Where family financial plans go wrong
Crafting a family financial plan is not easy because you have so many different variables to consider. Here are some common places where you could trip up:
- Lack of flexibility: Financial planning requires some flexibility, especially when it comes to budgeting. So make sure you can afford to cover any extra costs, such as winter heating bills or unexpected repair costs. It’s never a problem to save too much, and it’s better to err in that direction than to overspend.
- Not reviewing your plan regularly: Reviewing your plan regularly ensures that you’re working with the most recent figures for your income and expenses.
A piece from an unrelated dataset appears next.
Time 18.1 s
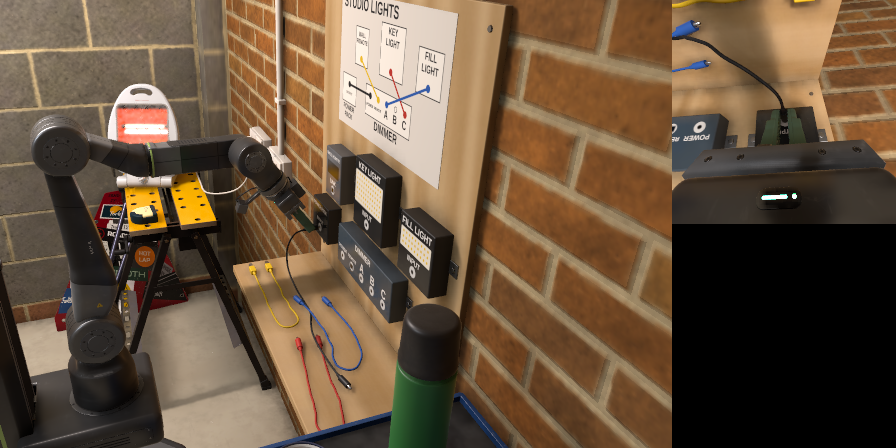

You can also adjust your budget based on changes, such as a new child or your child’s future education expenses. your child
- If you can’t call a professional when you need one: Creating a proper financial plan can be complicated. “The best place to start is to hire a financial advisor to work with families and individuals to help them do the math,” says Boxenbaum. “I think professional counselors do that quite often.”
- Maintaining high debt: High debt can wreak havoc on your lifestyle, and if left untreated, it can get worse over time. “It may seem normal to have credit card balances and other debt, but it doesn’t have to be,” says Mangalman. “Intentionally paying off high-interest debt can accelerate your family’s financial success.”
- Don’t underestimate insurance: As your life changes, your insurance needs may also change over time. Check your coverage to make sure you have what you need and aren’t paying for coverage you don’t need.
- Listen to unqualified advisors: Social media is full of unqualified people offering advice. Be careful who you give advice to and make sure they understand best practice.
Creating a financial plan can be overwhelming, but you can call in pros to help you get it done.
“Financial planners can give you support and personalized guidance on how to most efficiently reach your family’s financial goals,” says Mangaliman. “It’s important to seek a financial professional who can help you with a custom overall strategy instead of pitching a single product or service.”